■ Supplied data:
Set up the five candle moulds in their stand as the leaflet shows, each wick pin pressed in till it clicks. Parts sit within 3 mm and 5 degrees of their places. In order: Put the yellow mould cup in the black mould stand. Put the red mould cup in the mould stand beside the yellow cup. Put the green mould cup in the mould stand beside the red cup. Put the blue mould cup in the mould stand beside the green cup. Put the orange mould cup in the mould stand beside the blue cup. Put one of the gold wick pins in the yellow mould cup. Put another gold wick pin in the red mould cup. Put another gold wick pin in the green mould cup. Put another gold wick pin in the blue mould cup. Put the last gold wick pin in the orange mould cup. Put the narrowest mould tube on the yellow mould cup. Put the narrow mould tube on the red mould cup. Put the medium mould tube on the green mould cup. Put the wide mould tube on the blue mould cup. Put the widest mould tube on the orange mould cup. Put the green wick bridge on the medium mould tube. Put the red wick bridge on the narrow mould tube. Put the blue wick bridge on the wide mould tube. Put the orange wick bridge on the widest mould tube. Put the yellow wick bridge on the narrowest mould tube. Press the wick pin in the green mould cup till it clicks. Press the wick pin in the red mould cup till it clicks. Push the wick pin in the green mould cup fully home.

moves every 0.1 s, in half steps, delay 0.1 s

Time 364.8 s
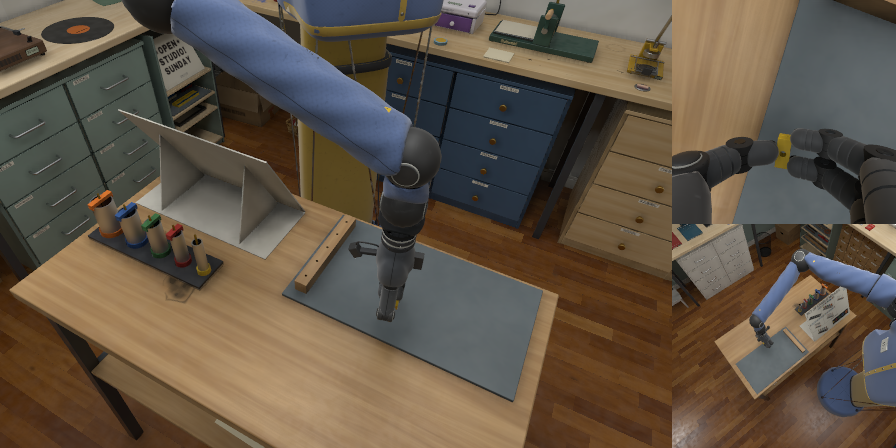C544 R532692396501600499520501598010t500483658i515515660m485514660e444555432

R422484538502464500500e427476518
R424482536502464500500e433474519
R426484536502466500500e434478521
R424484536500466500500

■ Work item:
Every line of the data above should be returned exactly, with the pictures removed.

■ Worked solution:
Set up the five candle moulds in their stand as the leaflet shows, each wick pin pressed in till it clicks. Parts sit within 3 mm and 5 degrees of their places. In order: Put the yellow mould cup in the black mould stand. Put the red mould cup in the mould stand beside the yellow cup. Put the green mould cup in the mould stand beside the red cup. Put the blue mould cup in the mould stand beside the green cup. Put the orange mould cup in the mould stand beside the blue cup. Put one of the gold wick pins in the yellow mould cup. Put another gold wick pin in the red mould cup. Put another gold wick pin in the green mould cup. Put another gold wick pin in the blue mould cup. Put the last gold wick pin in the orange mould cup. Put the narrowest mould tube on the yellow mould cup. Put the narrow mould tube on the red mould cup. Put the medium mould tube on the green mould cup. Put the wide mould tube on the blue mould cup. Put the widest mould tube on the orange mould cup. Put the green wick bridge on the medium mould tube. Put the red wick bridge on the narrow mould tube. Put the blue wick bridge on the wide mould tube. Put the orange wick bridge on the widest mould tube. Put the yellow wick bridge on the narrowest mould tube. Press the wick pin in the green mould cup till it clicks. Press the wick pin in the red mould cup till it clicks. Push the wick pin in the green mould cup fully home.

moves every 0.1 s, in half steps, delay 0.1 s

Time 364.8 s
C544 R532692396501600499520501598010t500483658i515515660m485514660e444555432

R422484538502464500500e427476518
R424482536502464500500e433474519
R426484536502466500500e434478521
R424484536500466500500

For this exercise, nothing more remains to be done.